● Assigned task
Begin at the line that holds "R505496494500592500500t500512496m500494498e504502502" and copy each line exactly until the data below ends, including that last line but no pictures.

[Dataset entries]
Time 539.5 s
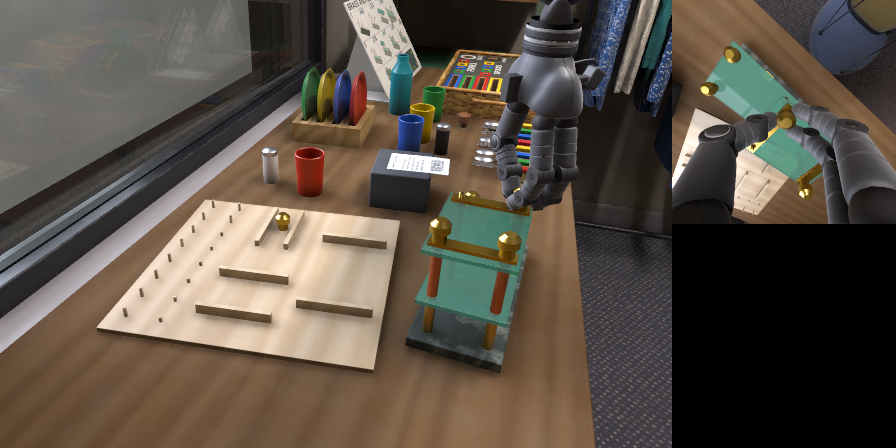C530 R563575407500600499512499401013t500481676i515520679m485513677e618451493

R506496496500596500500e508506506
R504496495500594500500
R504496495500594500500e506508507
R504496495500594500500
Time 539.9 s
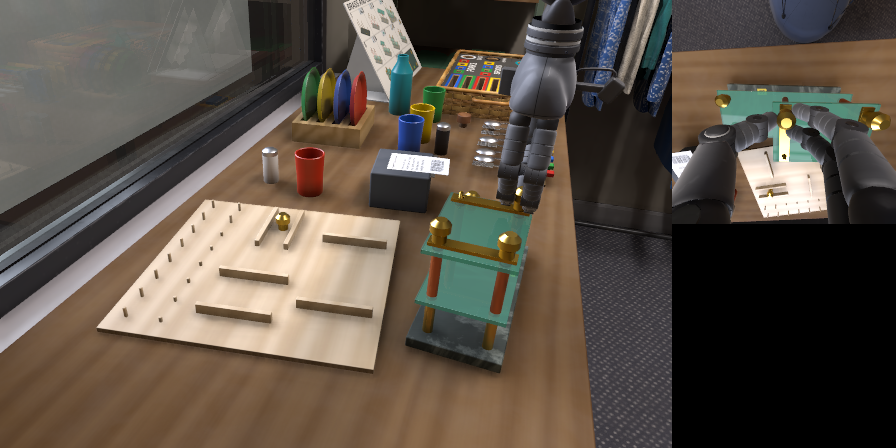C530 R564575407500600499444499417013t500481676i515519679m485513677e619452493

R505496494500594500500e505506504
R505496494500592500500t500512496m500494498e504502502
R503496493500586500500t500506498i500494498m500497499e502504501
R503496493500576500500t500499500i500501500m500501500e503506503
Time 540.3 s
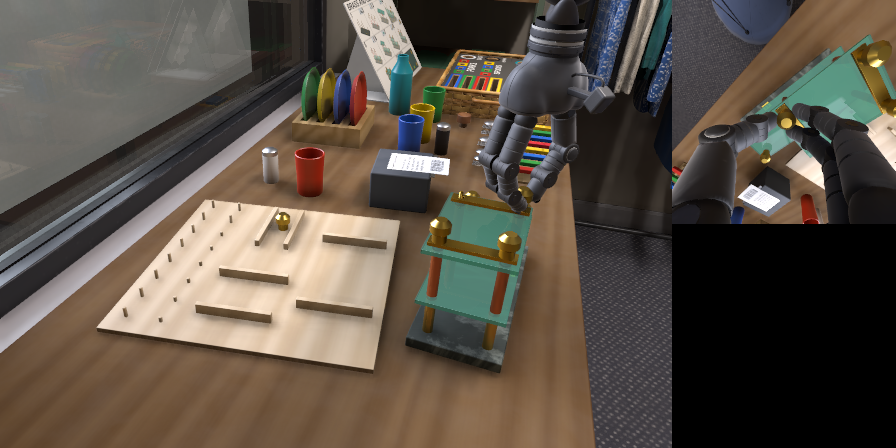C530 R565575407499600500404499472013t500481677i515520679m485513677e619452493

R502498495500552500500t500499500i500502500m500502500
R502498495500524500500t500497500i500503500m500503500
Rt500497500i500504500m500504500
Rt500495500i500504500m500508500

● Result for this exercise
R505496494500592500500t500512496m500494498e504502502
R503496493500586500500t500506498i500494498m500497499e502504501
R503496493500576500500t500499500i500501500m500501500e503506503
Time 540.3 s
C530 R565575407499600500404499472013t500481677i515520679m485513677e619452493

R502498495500552500500t500499500i500502500m500502500
R502498495500524500500t500497500i500503500m500503500
Rt500497500i500504500m500504500
Rt500495500i500504500m500508500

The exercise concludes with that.